Potential Global Cross-Asset Impact:3/10
  • Commodities: Gold (XAU) might experience slight downward pressure due to perceived fiscal stability and potential U.S. Dollar strength. Oil (WTI) is not directly addressed. Short-Term Watchlist: XAU/USD price action. Medium-Term Focus: USD trajectory, inflation trends.
  • Currencies (Forex): A narrative of strong U.S. financial health and controlled spending could enhance confidence in the U.S. economy, potentially strengthening the US Dollar Index (DXY). Short-Term Watchlist: Treasury yields, global risk sentiment. Medium-Term Focus: Global growth differentials, central bank divergence.
  • Global Equities: U.S. equities (S&P 500, Nasdaq) would likely react positively to the perceived fiscal stability and economic strength. International equities might see some indirect positive spillover from a strong U.S. economy. Short-Term Watchlist: Futures open, VIX levels. Medium-Term Focus: Earnings revisions, global capital flows.

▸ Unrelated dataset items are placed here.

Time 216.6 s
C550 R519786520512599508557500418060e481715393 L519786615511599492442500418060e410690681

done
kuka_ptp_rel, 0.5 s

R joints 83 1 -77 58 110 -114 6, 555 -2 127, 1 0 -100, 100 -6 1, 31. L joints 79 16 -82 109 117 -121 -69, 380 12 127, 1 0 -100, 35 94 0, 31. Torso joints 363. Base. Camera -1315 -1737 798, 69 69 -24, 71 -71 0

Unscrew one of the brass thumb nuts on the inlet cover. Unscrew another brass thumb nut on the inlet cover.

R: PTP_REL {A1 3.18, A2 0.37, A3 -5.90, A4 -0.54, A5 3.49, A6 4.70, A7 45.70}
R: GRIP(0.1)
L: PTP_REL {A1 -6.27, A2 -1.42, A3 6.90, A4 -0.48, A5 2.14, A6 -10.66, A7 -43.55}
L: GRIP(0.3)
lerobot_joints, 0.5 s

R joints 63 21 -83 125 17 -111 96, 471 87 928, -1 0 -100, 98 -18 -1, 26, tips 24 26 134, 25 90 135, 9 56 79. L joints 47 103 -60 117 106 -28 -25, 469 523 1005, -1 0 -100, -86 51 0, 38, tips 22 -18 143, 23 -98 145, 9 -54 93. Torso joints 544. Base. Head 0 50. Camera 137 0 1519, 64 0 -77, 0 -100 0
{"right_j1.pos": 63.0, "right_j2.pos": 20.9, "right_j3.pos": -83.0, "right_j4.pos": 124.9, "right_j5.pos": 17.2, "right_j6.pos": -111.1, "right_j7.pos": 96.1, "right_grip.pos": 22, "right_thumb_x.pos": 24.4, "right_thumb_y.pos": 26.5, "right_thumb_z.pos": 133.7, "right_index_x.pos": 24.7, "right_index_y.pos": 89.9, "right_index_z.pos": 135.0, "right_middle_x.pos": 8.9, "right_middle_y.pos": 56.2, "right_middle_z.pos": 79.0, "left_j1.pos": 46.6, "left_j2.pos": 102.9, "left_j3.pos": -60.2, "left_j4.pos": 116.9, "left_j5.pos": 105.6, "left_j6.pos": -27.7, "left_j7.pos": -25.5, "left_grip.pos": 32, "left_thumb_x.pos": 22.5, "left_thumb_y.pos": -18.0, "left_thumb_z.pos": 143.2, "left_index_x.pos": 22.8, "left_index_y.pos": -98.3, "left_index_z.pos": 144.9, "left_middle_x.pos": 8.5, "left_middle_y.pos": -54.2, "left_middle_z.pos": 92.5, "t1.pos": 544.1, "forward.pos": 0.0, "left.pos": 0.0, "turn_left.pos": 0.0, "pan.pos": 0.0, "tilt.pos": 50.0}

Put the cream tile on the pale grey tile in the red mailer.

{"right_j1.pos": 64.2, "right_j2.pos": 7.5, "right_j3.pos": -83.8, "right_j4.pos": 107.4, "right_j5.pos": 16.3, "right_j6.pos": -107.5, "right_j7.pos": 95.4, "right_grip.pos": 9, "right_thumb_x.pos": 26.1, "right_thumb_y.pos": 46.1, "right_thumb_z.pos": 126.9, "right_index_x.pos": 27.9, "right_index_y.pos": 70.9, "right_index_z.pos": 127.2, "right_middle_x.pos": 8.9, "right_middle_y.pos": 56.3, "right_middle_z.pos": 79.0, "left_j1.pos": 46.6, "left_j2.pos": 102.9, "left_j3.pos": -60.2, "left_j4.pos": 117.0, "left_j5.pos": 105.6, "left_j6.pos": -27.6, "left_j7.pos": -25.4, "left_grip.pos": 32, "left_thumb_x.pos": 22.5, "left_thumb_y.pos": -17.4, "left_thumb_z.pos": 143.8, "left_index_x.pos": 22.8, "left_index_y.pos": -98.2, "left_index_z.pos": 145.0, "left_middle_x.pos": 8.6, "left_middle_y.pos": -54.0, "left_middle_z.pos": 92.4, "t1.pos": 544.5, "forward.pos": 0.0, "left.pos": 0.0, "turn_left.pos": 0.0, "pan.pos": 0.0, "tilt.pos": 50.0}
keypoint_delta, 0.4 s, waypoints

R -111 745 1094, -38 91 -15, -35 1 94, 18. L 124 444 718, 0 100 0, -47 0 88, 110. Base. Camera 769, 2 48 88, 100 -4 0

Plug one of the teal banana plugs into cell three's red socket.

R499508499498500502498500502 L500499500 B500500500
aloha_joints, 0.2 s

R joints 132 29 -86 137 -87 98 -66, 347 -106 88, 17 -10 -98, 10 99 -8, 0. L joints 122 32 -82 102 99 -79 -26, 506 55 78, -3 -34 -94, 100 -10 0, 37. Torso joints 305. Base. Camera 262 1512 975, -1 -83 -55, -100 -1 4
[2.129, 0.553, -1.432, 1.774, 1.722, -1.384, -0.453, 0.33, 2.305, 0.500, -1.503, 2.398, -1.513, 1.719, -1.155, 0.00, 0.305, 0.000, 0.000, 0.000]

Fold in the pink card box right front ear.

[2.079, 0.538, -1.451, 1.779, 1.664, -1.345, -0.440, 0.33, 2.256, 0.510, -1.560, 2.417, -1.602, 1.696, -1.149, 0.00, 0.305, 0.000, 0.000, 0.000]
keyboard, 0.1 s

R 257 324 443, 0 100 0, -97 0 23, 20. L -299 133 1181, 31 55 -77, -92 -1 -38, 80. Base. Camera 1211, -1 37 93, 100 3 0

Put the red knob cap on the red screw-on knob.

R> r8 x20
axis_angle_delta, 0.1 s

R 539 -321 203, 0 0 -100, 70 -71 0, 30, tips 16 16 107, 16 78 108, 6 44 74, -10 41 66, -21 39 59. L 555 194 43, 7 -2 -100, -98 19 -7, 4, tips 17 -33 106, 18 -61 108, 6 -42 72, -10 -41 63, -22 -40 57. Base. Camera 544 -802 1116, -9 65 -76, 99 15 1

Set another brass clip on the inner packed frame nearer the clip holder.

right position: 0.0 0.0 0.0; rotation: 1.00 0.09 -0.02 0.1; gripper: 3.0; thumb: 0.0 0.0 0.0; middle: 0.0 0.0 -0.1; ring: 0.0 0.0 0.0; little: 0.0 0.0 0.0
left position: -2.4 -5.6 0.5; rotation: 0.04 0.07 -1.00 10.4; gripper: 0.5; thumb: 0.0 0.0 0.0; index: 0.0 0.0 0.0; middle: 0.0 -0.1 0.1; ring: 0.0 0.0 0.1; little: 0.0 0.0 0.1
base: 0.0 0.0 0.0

  • Fixed Income (Bonds): Reduced budget deficit and controlled spending could alleviate concerns about long-term U.S. debt supply, potentially leading to stable or slightly lower U.S. Treasury yields, or at least preventing significant increases. Short-Term Watchlist: UST 10Y yield levels, credit spreads. Medium-Term Focus: Fiscal policy outlook, debt ceiling rhetoric.
  • Volatility / Derivatives: The message of fiscal stability and economic control would likely lead to a compression in volatility (VIX), as market uncertainty and risk perception decrease. Short-Term Watchlist: VIX levels versus term structure. Medium-Term Focus: Macro policy uncertainty, overall market risk appetite.
  • Crypto / Digital Assets: Bitcoin (BTC) and other digital assets might behave as risk-on assets, potentially correlating positively with tech stocks and broader market optimism fueled by a stable macro backdrop. Short-Term Watchlist: BTC/USD, ETH correlation. Medium-Term Focus: Macro liquidity conditions, regulatory developments.
  • Cross-Asset Correlations and Systemic Risk: Normal cross-asset correlations are expected to hold, or even strengthen with a generally positive risk-on sentiment. No signs of systemic stress or liquidity issues are suggested by the post. Short-Term Watchlist: Gold/USD co-movement. Medium-Term Focus: Central bank policies, market plumbing stability.
  • Retail Sentiment / Market Psychology: The positive economic narrative could bolster retail investor confidence, potentially encouraging increased participation in the market. No specific mentions of meme stocks or altcoins, but overall optimism could prevail. Short-Term Watchlist: Social media trends, sentiment indicators. Medium-Term Focus: Influence of political rhetoric on retail investment behavior.